“Good code is thoughtful and written to achieve a specific goal”

I feel like all developers should have an answer to this question so this is mine (for now).

As I progress through my career the answer to this question has changed considerably. Early on it was likely a few pages of notes about how functions should be named, the max line length of functions, etc. Later, it may have referenced Uncle Bob or some coding philosophy, maybe even tests! More recently, it focuses on being able to pick up some existing code and work with it. Maybe in the future I will shorten it to simply “code”.

You’ll notice that as time goes on, my definition has become more terse. Good code comes in many shapes and sizes. It’s often none of the things traditionally associated with clean code such as good naming or concise functions. It might be a messy 500-line function with 3-letter variable acronyms everywhere. The shared thread for me in all good code is that it was written with some thought and written to achieve a goal.

Thoughtful

The first part of my definition is that whoever wrote it should have put some amount of thought and care into writing it.
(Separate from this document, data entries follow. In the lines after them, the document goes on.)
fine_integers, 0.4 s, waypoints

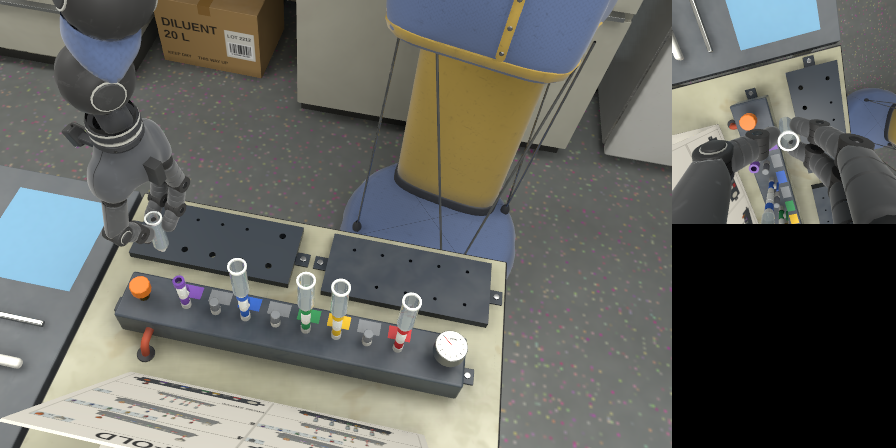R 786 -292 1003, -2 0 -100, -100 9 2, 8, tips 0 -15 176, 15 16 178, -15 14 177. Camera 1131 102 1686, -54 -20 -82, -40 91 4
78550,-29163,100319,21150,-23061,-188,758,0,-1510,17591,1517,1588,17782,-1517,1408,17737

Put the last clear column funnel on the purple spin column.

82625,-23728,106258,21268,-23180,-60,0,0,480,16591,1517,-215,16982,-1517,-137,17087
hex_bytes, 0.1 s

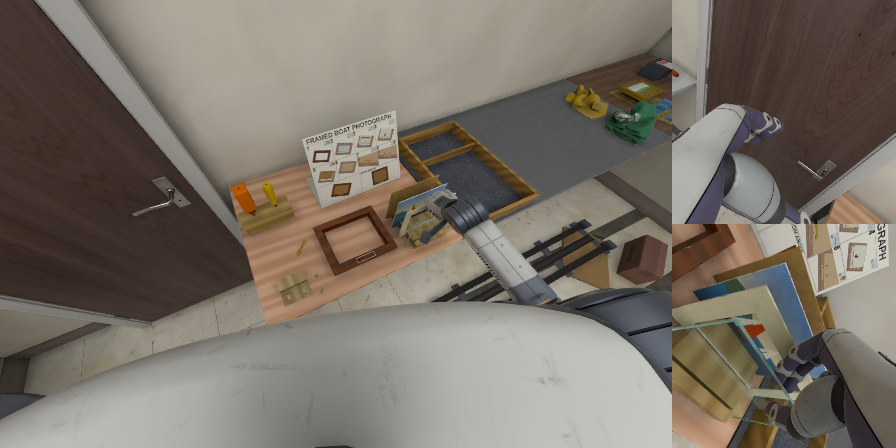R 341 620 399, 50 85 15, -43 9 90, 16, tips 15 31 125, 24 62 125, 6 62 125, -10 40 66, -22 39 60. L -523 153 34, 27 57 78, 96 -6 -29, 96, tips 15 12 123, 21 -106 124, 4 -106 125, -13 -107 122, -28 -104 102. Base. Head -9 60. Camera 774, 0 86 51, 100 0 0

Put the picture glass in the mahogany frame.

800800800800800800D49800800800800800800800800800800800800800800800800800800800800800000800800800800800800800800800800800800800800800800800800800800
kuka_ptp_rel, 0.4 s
What I mean by thought is some consideration into how this code might fit into the code base, and how it might be used or expanded on in the future.

This does not mean that the code needs to be covered by tests, follow any specific principles, or even be easy to understand.
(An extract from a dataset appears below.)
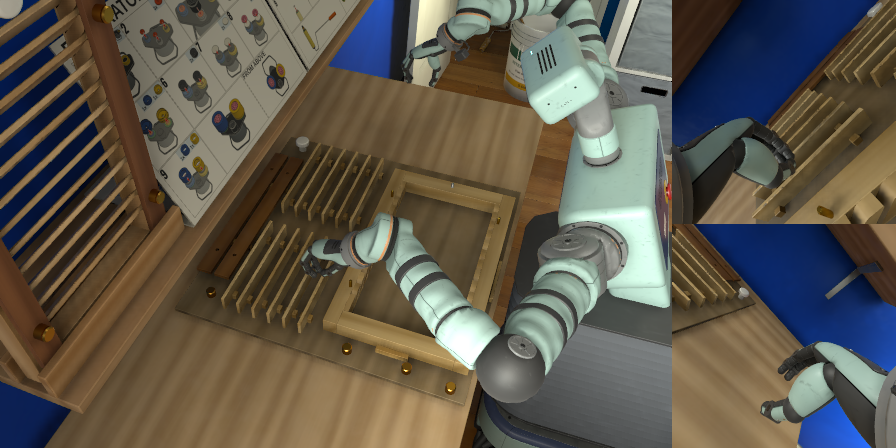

Consider a sorting algorithm. The code here is typically very nested with single letter variable names. This is fine here as the focus of these functions is performance. It is also unlikely to be modified heavily in the future so doesn’t need to be easy to pick up and is best in its raw form.
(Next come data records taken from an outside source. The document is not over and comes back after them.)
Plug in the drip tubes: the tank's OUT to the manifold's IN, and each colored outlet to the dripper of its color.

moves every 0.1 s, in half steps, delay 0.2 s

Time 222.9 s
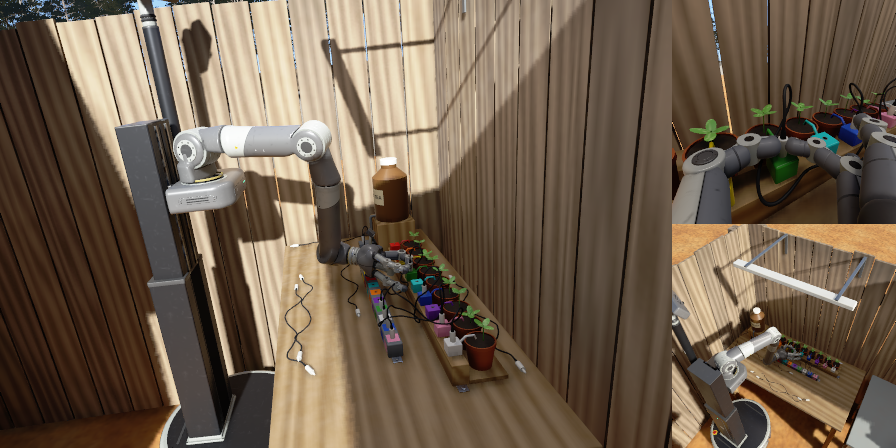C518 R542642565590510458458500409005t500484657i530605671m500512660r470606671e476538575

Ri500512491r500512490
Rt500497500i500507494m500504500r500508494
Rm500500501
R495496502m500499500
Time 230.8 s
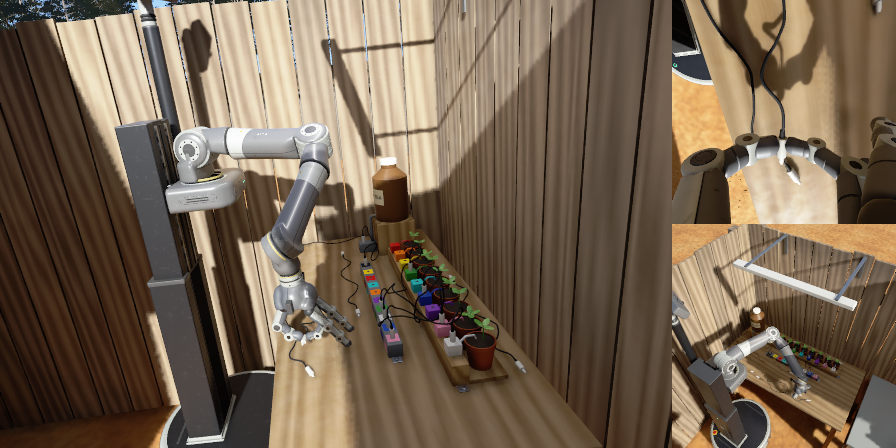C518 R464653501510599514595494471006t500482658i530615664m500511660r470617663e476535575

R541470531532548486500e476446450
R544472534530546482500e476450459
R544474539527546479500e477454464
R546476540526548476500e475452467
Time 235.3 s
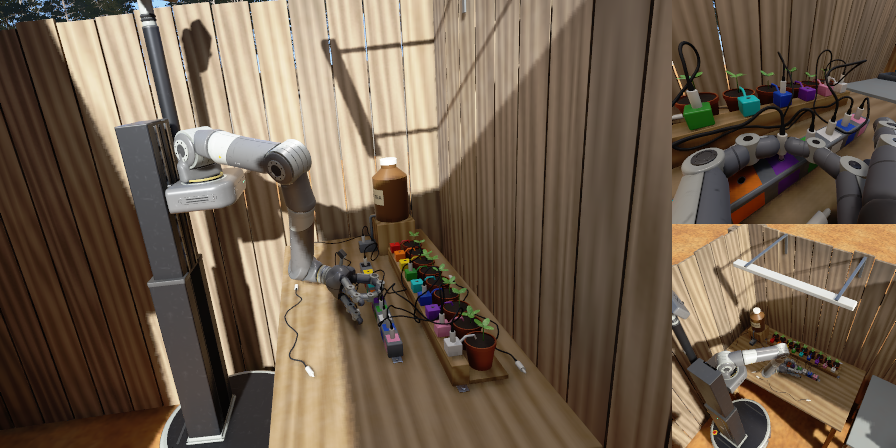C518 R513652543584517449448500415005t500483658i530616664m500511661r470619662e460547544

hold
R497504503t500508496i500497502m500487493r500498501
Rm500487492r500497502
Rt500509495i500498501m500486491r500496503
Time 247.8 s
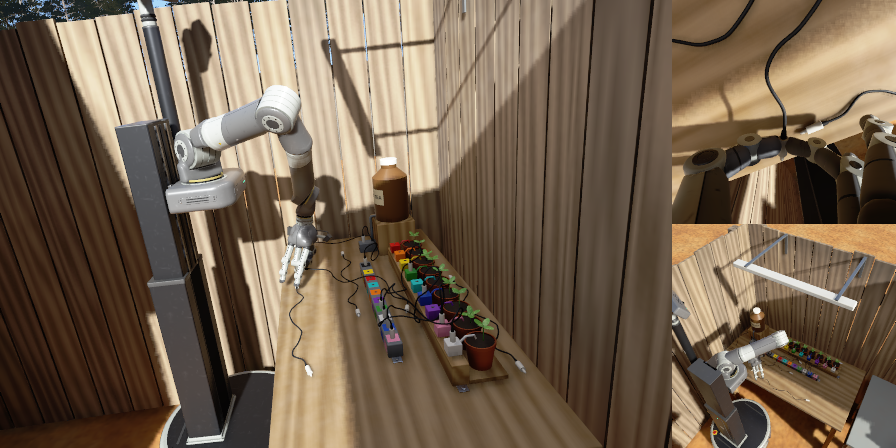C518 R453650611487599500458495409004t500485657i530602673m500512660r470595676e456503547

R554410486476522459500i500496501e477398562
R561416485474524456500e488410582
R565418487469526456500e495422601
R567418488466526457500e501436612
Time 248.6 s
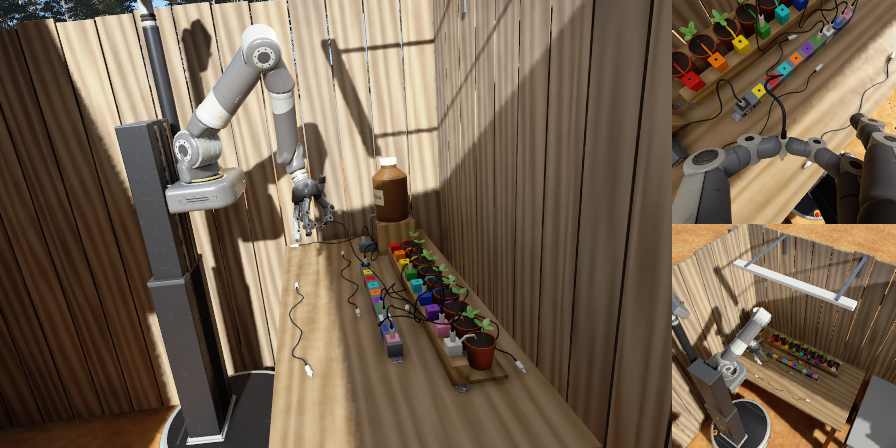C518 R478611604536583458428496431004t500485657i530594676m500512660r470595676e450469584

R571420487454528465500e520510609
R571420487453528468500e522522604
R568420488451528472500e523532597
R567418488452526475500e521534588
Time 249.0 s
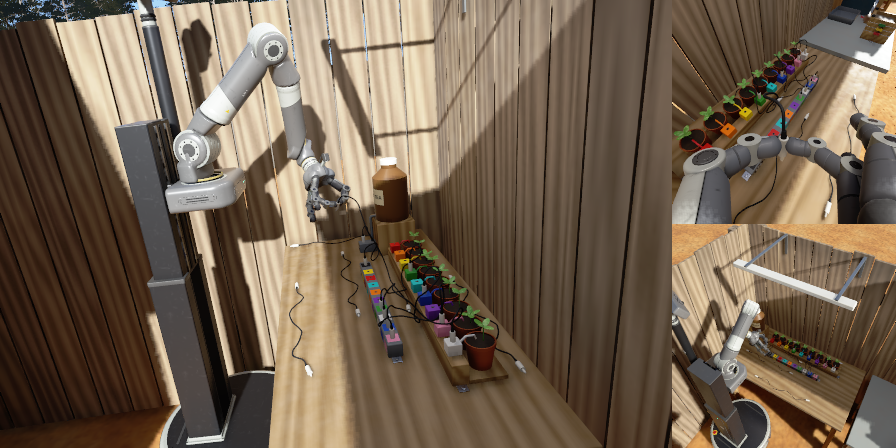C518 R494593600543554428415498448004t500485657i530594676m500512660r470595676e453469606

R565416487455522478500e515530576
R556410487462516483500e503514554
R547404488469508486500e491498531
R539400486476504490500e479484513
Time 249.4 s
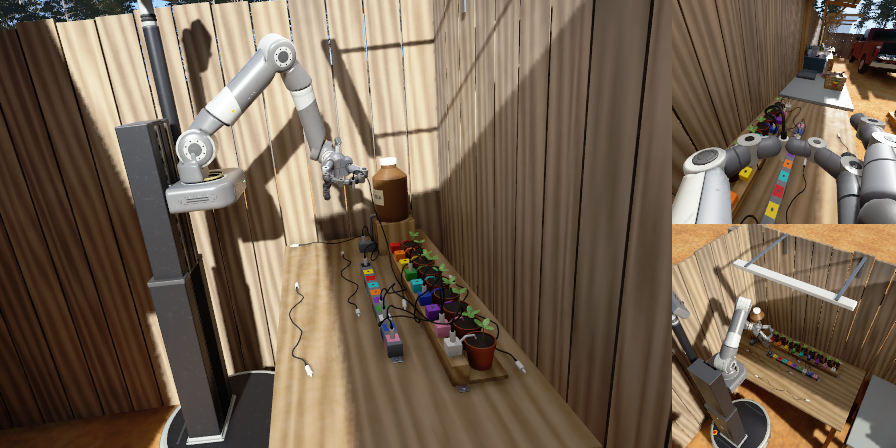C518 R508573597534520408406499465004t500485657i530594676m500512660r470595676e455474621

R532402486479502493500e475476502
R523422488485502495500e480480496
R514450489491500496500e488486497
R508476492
Then consider some central business logic for choosing which customers should receive which marketing emails on a schedule. This code should hold very different properties from the sorting algorithm as it is highly likely to change in a variety of ways. Maybe in the future, it will need additional email providers, maybe it will need to include SMS, or maybe it will have to pass additional data. This code should be easy to understand and modify, with consideration paid to how those changes might look and be implemented.

A specific goal

Here are some example goals:

  • This code should be easily expandable to add extra reports in the future
  • This code should have a clean interface and be hidden away so as not to detract from the rest of the system
  • This code should be as thoroughly tested as possible as it cannot fail
  • This code should allow us to move quickly and test this feature in production as quickly as possible

All of those are good goals. Where the trouble lies is if you try to target conflicting goals in one swoop, e.g. the classic this needs to be fast AND well tested AND extensible. Building real quality takes time so by moving quickly we comprimise the code and mix the meaning of what we produce. This always leads to terrible code.